Si le retour dans les entreprises des salariés actuellement en activité partielle ou en télétravail doit se faire de manière très progressive, la fin du confinement va contraindre l’employeur à prendre de nombreuses décisions qui toucheront les conditions d’emploi et de travail ainsi que de santé et de sécurité des salariés. Ces matières relevant de la compétence du comité social et économique, celui-ci doit, préalablement, être consulté. Le Gouvernement a prévu plusieurs dispositions pour adapter des procédures consultatives qui n’ont pas été conçues pour fonctionner dans l’urgence.
On peut aussi penser que l’employeur va parfois devoir, après les retours de salariés et dans un délai rapide, ajuster les mesures prises ou revenir sur elles et que des procédures consultatives accélérées vont être là aussi nécessaires.

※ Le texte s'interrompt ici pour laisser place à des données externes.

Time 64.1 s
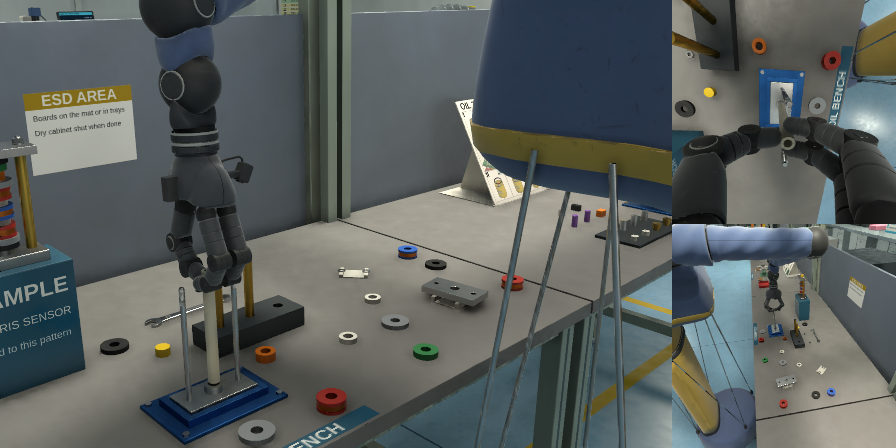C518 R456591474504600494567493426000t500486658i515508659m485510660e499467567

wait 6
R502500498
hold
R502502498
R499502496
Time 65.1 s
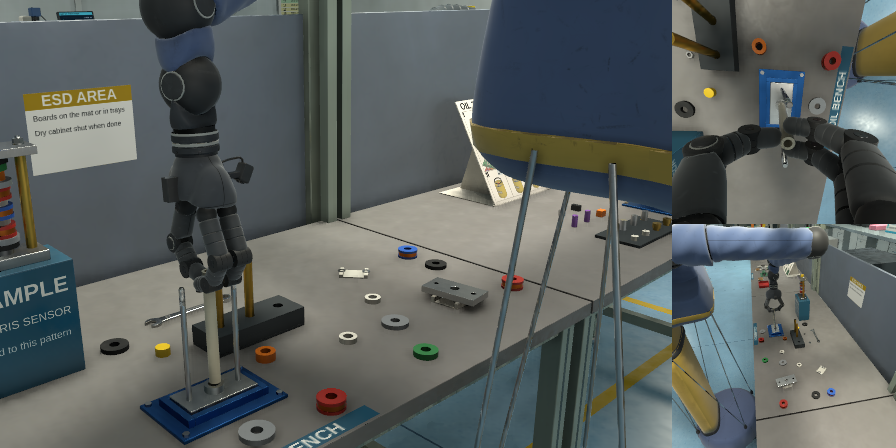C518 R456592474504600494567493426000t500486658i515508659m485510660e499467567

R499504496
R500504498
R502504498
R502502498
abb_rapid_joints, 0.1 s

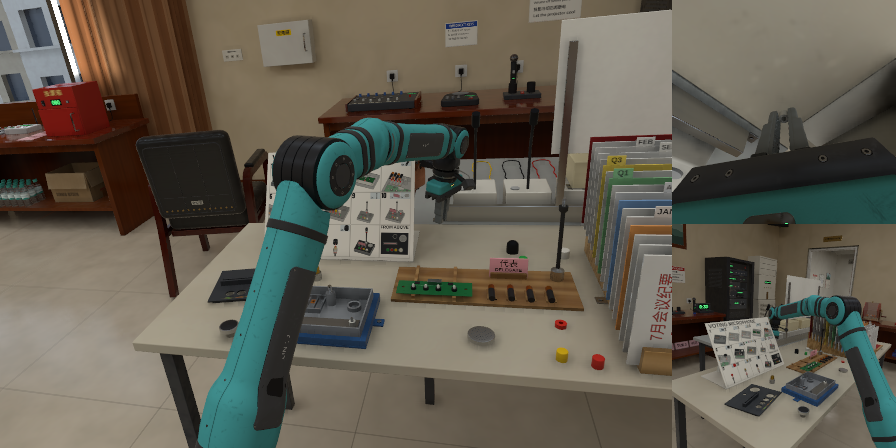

Sans compter les réunions qui vont pouvoir être convoquées à la demande de la majorité des membres du CSE (C. trav. art. L 2315-28, al. 3).
L’ordonnance 2020-460 du 22 avril portant diverses mesures prises pour faire face à l'épidémie de Covid-19 du 22 avril dernier, qui avait posé un premier jalon en la matière, est ainsi complétée par une autre ordonnance 2020-507 du 2 mai, adaptant temporairement les délais applicables pour la consultation et l'information du CSE afin de faire face à cette épidémie, ainsi que par deux décrets d’application 2020-508 et 2020-509 du même jour.
À noter : Ces mesures vont dans le même sens que celles facilitant la tenue des réunions du CSE par visio-conférence, conférence audio ou messagerie instantanée (voir La Quotidienne du 20 avril 2020) : « fluidifier » le fonctionnement des institutions représentatives du personnel en temps de crise.
Une transmission accélérée de l’ordre du jour des réunions…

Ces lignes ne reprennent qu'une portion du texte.